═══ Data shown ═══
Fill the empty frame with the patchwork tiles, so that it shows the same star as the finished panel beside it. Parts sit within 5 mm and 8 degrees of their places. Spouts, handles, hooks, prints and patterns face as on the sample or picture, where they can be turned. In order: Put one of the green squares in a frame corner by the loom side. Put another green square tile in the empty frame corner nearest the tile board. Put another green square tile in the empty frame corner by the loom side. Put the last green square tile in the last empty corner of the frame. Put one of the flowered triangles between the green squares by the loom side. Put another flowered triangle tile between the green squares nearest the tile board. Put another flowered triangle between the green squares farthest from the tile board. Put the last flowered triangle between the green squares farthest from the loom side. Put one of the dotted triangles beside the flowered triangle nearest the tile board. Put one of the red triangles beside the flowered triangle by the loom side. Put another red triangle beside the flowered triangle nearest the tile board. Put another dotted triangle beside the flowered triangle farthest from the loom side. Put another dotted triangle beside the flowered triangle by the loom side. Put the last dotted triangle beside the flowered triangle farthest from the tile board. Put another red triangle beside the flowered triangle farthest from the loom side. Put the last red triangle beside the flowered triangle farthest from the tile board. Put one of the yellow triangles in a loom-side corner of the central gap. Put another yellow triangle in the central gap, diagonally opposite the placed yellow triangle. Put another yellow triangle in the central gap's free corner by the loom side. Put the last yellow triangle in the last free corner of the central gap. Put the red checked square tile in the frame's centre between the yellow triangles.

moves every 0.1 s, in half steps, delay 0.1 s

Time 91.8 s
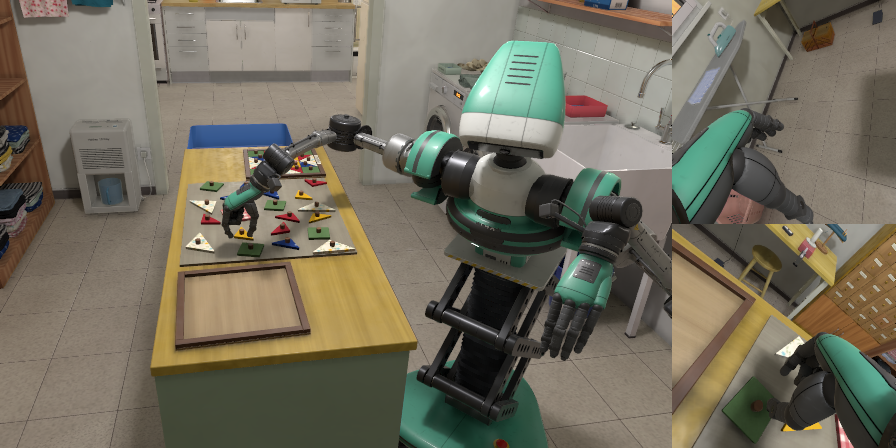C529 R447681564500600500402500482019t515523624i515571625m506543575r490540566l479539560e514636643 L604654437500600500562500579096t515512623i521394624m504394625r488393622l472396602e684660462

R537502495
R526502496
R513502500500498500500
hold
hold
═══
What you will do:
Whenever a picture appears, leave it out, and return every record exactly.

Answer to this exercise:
Fill the empty frame with the patchwork tiles, so that it shows the same star as the finished panel beside it. Parts sit within 5 mm and 8 degrees of their places. Spouts, handles, hooks, prints and patterns face as on the sample or picture, where they can be turned. In order: Put one of the green squares in a frame corner by the loom side. Put another green square tile in the empty frame corner nearest the tile board. Put another green square tile in the empty frame corner by the loom side. Put the last green square tile in the last empty corner of the frame. Put one of the flowered triangles between the green squares by the loom side. Put another flowered triangle tile between the green squares nearest the tile board. Put another flowered triangle between the green squares farthest from the tile board. Put the last flowered triangle between the green squares farthest from the loom side. Put one of the dotted triangles beside the flowered triangle nearest the tile board. Put one of the red triangles beside the flowered triangle by the loom side. Put another red triangle beside the flowered triangle nearest the tile board. Put another dotted triangle beside the flowered triangle farthest from the loom side. Put another dotted triangle beside the flowered triangle by the loom side. Put the last dotted triangle beside the flowered triangle farthest from the tile board. Put another red triangle beside the flowered triangle farthest from the loom side. Put the last red triangle beside the flowered triangle farthest from the tile board. Put one of the yellow triangles in a loom-side corner of the central gap. Put another yellow triangle in the central gap, diagonally opposite the placed yellow triangle. Put another yellow triangle in the central gap's free corner by the loom side. Put the last yellow triangle in the last free corner of the central gap. Put the red checked square tile in the frame's centre between the yellow triangles.

moves every 0.1 s, in half steps, delay 0.1 s

Time 91.8 s
C529 R447681564500600500402500482019t515523624i515571625m506543575r490540566l479539560e514636643 L604654437500600500562500579096t515512623i521394624m504394625r488393622l472396602e684660462

R537502495
R526502496
R513502500500498500500
hold
hold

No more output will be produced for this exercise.